CONSIDERAÇOES /RECOMENDAÇÕES
No momento atual da pesquisa, os fios que representam as práticas desenvolvidas pelos professores formadores e pelos tutores, ainda são bastante preliminares, e precisam do tempo adequado para serem analisadas com a devida cautela epistemológica para evitar reducionismos ou até mesmo exacerbações valorativas.
É possível afirmar que há uma “pedagogia da educação a distância” que afeta os alunos, os professores em relação à autonomia dos primeiros, na tomada de decisões a respeito do próprio aprendizado e a criação de estratégias que melhor traduzam a intensidade da interação que deve existir entre ambos pela tecnologia disponível da plataforma Moodle. Assim sendo, mesmo que a interação no curso seja predominantemente assíncrona, o material impresso e as tutorias presenciais orientadas por tutores é o que tem conferido identidade ao curso, um dos elementos fundamentais para a Educação a Distância.
Do ponto de vista da UAB, da instituição, do currículo e no nível da prática, os desafios que se colocam para o curso, são abrangentes e comprometem, em alguns aspectos a constituição da profissionalidade docente. Quando ocorre, por exemplo, do licenciando residir ou trabalhar em áreas remotas da região amazônica, em que a única via de acesso é o rio e o único transporte disponível é o barco, as dificuldades financeiras somamse às de comunicação, de relação pedagógica e de locomoção.
Alguns avanços compreendem a necessidade de implementação de processos avaliativos e de planejamento regulares do curso, para a elaboração de um diagnóstico mais realístico das necessidades dos alunos e dos tutores, a revisão do Projeto Pedagógico, a formação continuada de tutores que, em sua área, ministram todas as
disciplinas do curso. Estas práticas são indícios de novas perspectivas e novas crenças quanto à formação de professores a distância numa região com demandas e necessidades peculiares.
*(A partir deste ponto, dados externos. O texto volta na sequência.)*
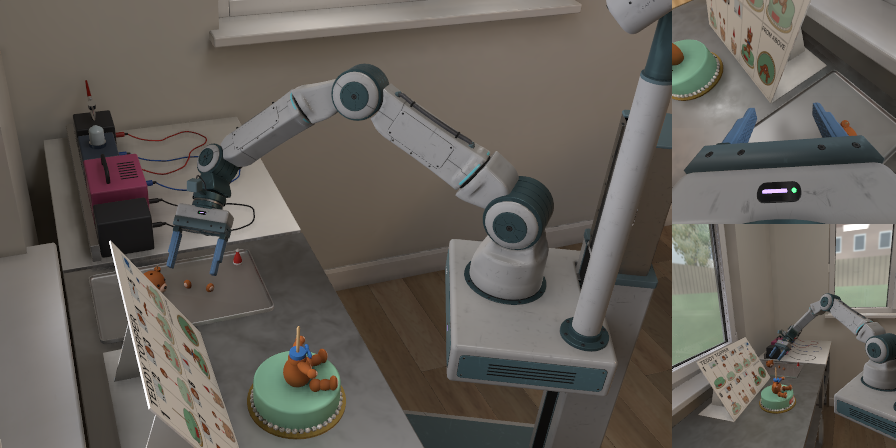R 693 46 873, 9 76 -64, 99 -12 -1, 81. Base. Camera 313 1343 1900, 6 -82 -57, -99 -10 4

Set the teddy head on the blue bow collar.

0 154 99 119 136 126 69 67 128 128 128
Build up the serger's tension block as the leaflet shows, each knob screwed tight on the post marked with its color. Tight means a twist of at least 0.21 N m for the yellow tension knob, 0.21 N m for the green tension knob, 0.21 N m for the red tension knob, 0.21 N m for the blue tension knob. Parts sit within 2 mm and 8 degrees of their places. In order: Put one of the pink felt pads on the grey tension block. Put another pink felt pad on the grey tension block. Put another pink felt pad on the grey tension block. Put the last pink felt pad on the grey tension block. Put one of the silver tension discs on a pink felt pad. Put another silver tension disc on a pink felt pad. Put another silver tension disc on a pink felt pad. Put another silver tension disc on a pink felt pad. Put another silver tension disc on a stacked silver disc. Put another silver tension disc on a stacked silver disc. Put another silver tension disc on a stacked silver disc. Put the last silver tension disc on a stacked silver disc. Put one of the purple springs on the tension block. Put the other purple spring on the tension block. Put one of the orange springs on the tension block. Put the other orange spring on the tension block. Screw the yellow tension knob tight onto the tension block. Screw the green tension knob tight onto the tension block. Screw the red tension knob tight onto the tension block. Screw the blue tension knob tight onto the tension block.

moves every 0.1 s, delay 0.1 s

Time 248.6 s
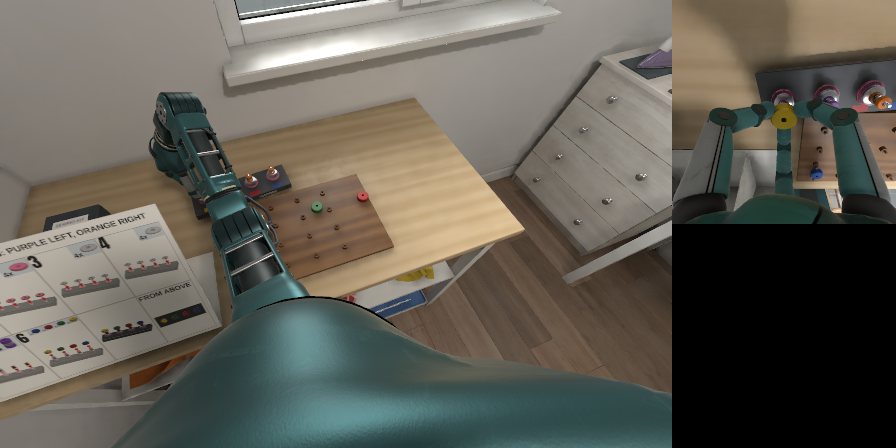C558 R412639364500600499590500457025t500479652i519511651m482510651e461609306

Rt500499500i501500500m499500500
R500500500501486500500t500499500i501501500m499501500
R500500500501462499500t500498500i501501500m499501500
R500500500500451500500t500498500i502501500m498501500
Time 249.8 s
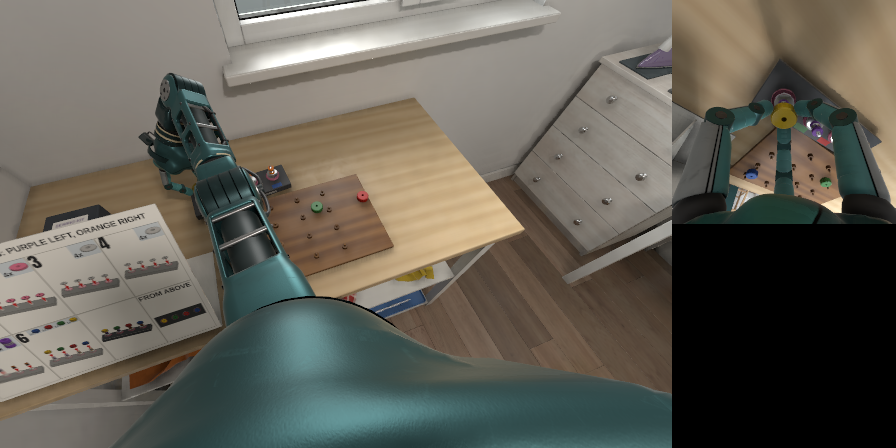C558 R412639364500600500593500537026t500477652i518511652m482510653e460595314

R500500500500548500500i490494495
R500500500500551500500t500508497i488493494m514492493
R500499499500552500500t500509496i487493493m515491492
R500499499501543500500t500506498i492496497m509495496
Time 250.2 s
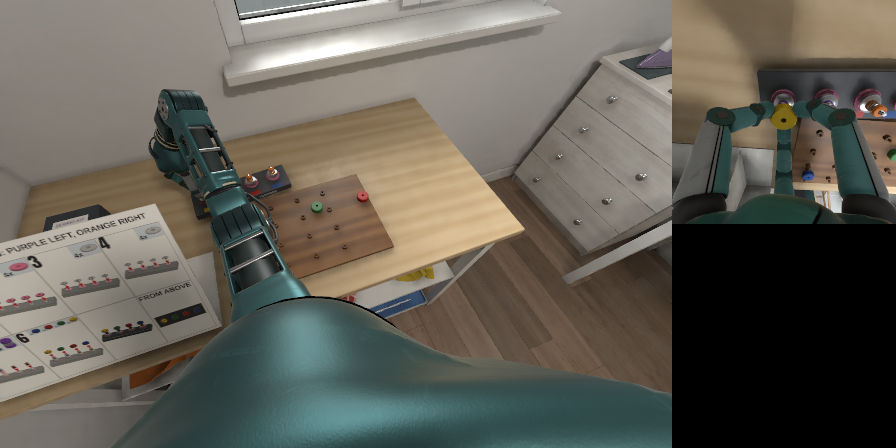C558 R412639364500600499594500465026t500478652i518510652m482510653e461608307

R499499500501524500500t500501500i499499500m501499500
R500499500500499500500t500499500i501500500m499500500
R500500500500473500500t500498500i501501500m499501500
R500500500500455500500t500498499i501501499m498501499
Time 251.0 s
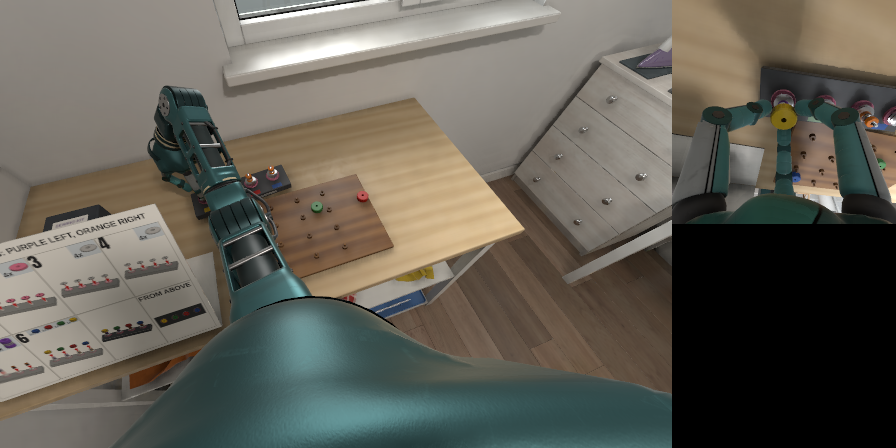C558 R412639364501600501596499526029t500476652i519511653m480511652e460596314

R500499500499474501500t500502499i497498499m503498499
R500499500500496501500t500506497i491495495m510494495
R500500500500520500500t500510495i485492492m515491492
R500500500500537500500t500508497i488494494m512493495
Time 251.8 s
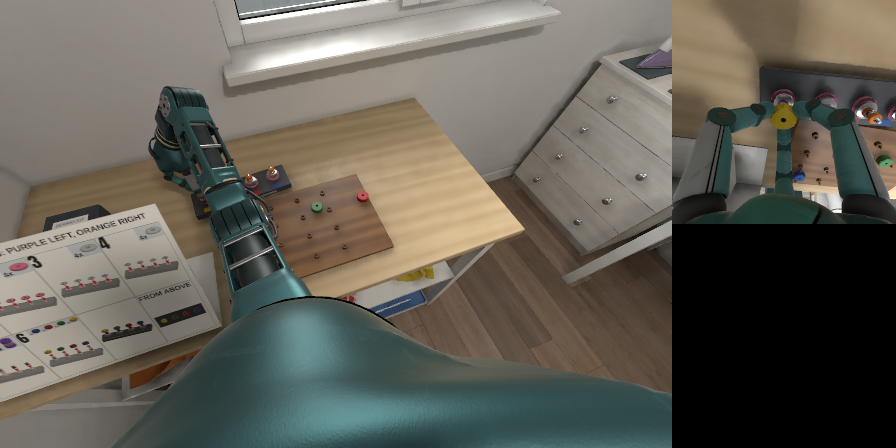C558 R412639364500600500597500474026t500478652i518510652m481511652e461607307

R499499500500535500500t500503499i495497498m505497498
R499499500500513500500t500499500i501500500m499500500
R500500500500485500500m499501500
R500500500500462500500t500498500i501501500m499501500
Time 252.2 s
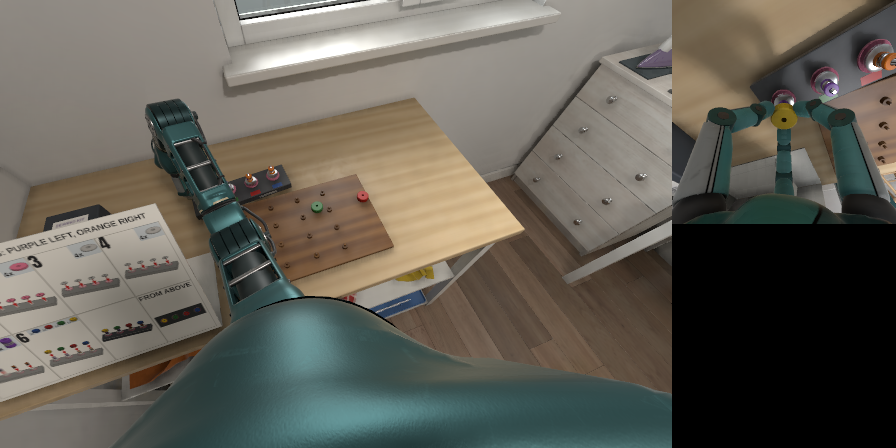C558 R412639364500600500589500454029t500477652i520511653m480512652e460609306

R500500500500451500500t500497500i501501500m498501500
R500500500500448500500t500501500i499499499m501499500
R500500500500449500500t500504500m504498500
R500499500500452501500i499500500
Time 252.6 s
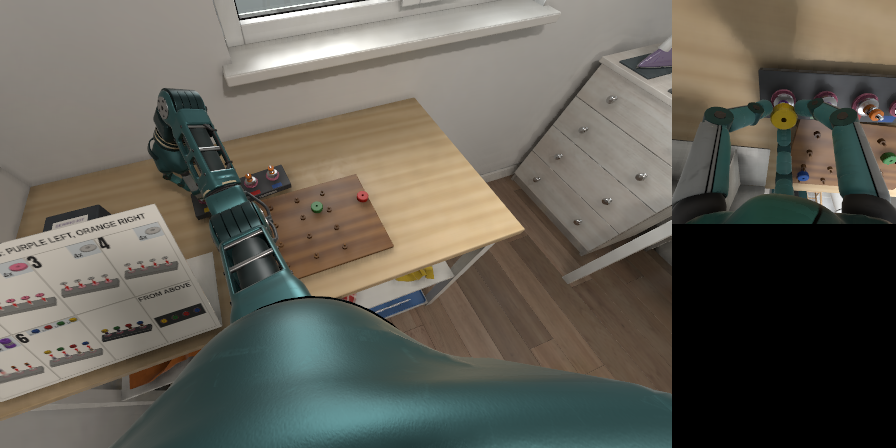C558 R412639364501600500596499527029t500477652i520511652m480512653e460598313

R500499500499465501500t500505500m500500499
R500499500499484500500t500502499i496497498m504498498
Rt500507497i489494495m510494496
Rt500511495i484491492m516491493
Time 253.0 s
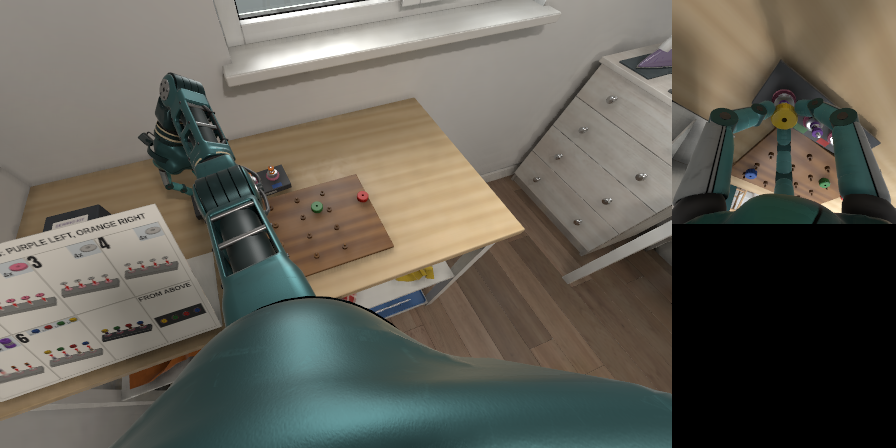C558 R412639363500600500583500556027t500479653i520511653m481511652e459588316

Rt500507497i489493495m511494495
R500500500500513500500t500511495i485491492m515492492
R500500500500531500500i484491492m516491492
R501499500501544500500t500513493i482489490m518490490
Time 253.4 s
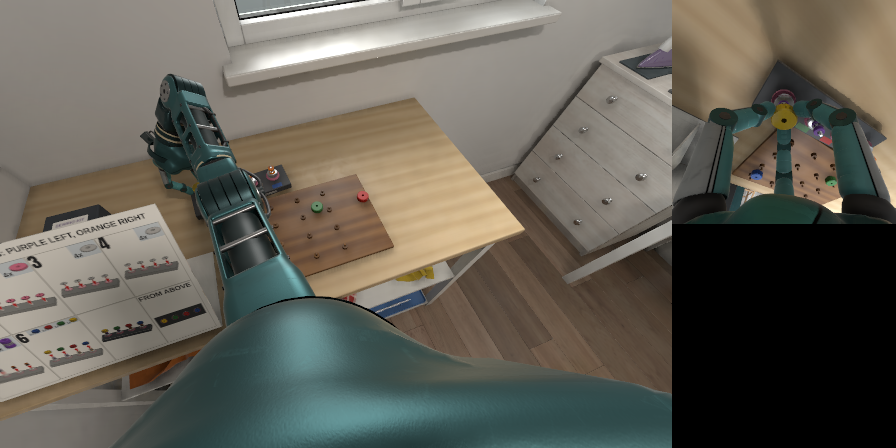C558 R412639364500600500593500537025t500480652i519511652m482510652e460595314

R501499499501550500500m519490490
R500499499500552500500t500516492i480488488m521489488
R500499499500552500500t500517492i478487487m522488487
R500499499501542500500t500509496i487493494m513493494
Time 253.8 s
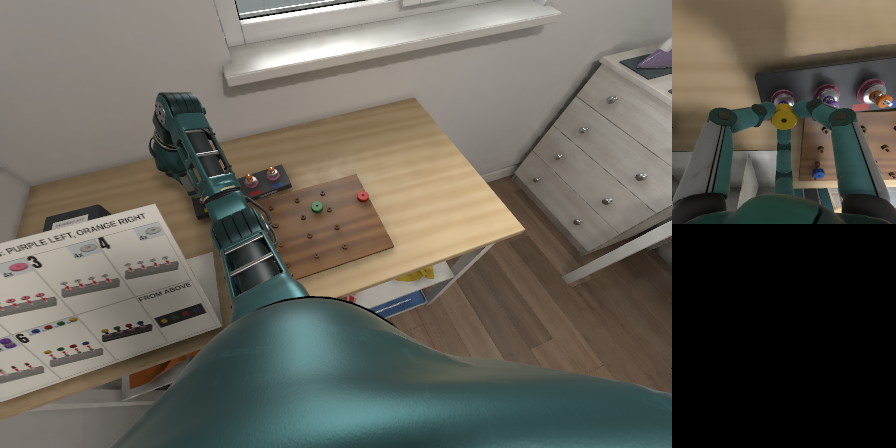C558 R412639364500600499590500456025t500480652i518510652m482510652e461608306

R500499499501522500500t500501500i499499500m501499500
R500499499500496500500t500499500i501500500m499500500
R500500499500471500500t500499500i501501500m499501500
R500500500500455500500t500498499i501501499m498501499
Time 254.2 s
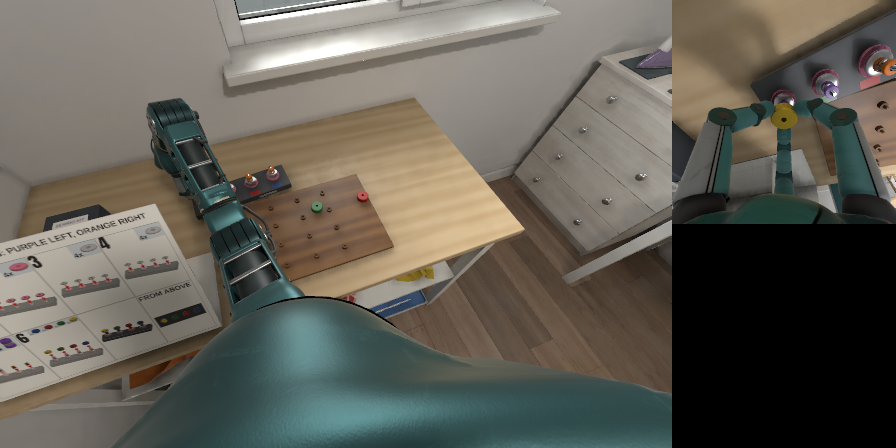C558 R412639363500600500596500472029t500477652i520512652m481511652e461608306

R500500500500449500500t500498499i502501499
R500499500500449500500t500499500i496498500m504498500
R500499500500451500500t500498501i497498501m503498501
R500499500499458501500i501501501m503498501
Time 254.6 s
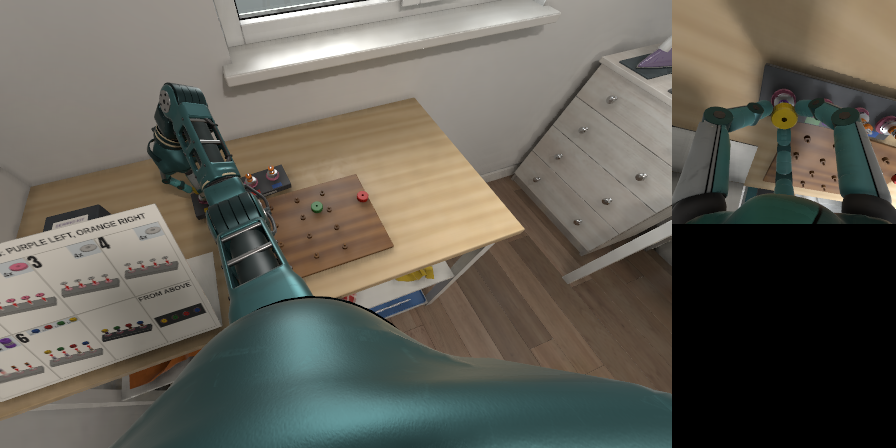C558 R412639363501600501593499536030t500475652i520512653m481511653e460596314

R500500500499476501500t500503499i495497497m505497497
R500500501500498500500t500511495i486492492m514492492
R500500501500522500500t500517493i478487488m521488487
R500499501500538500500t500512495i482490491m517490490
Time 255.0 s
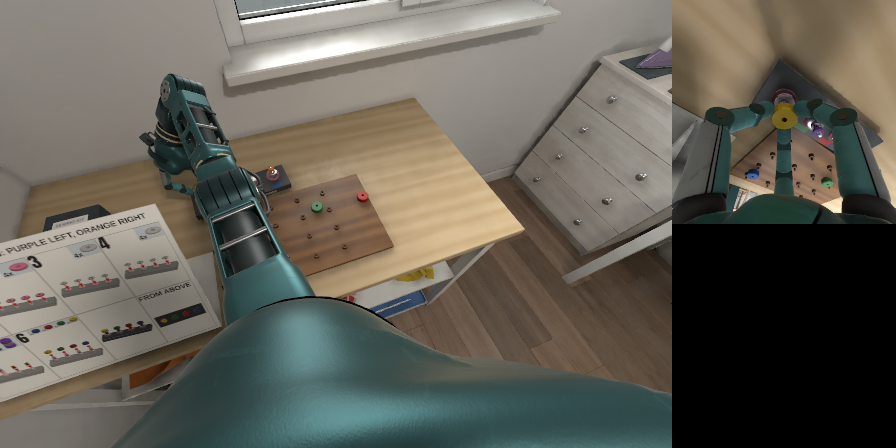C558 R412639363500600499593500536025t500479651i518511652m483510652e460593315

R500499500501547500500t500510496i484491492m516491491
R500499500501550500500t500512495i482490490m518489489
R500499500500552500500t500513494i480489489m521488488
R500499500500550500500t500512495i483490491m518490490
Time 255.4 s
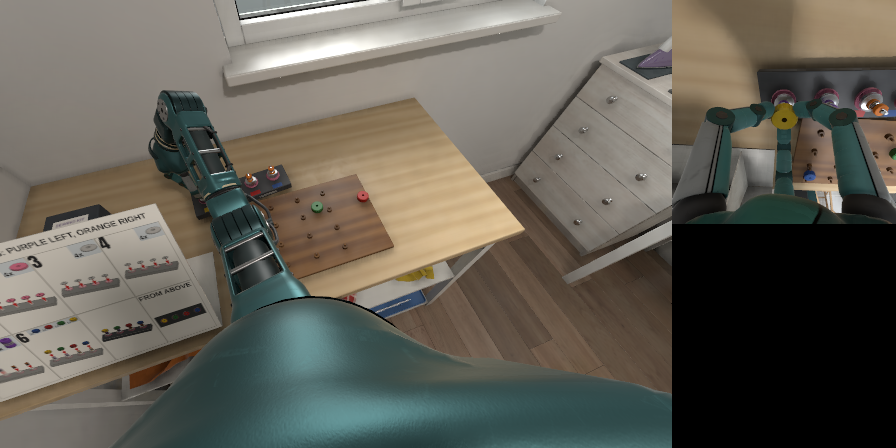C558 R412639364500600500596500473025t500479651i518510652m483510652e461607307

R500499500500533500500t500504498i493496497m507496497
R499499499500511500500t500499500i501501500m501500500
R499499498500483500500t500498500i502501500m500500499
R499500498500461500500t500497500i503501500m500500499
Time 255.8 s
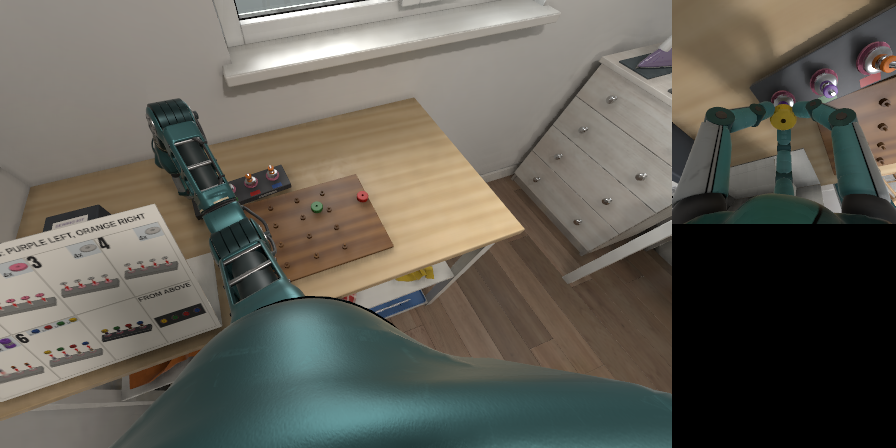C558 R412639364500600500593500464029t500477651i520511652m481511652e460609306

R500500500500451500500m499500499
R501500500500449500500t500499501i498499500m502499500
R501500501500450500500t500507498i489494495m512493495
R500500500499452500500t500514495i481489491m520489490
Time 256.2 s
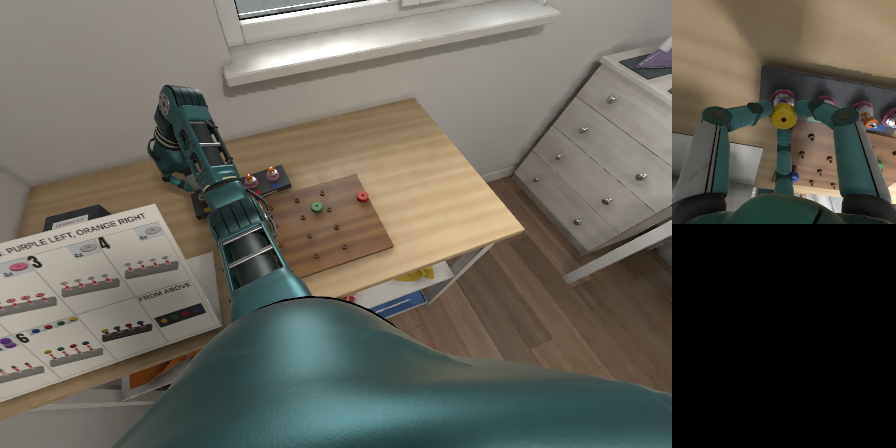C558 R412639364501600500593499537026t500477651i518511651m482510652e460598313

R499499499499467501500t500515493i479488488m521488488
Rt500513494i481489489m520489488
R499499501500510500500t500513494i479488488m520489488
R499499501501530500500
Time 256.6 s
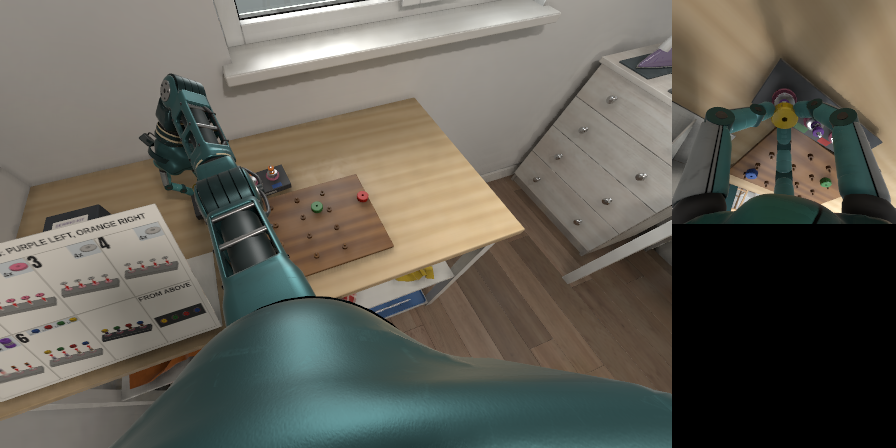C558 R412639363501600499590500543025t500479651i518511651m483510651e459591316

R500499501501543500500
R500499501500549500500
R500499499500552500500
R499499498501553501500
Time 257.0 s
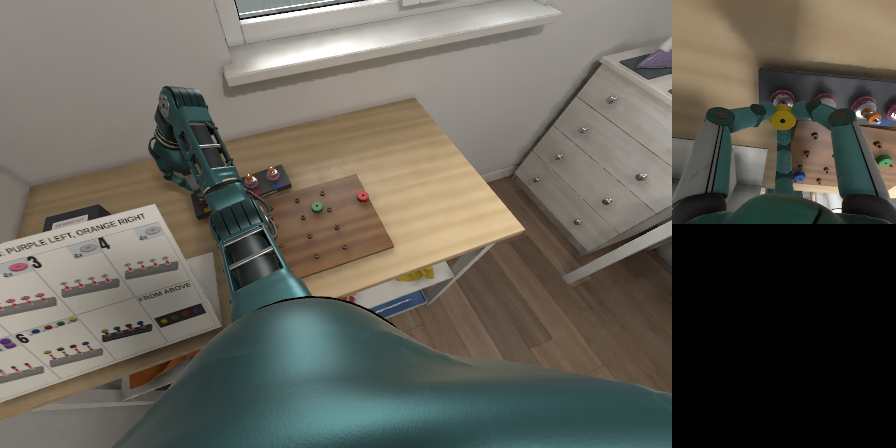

A história recente da política nacional de formação docente a distância, pelo programa da UAB, justificam uma vez mais a relevância da pesquisa nessa área, no esforço por compreender as práticas e mediações de professores e tutores e sistematizar novas reflexões sobre educação matemática. A esse respeito, a pesquisa antevê que o atendimento satisfatório à multidimensionalidade e às singularidades das práticas de um curso a distância, requerem o protagonismo da área governamental, assim como a constituição de uma tessitura entrelaçada por todos os que atuam no curso, independentemente do lugar e da posição que ocupam. Por fim, compreendo que as práticas dos professores formadores e dos tutores, estão interligadas por muitos fios, que fazem parte de uma rede que não é apenas virtual, mas é tecida gradualmente por muitas mãos, num movimento dialético permanente.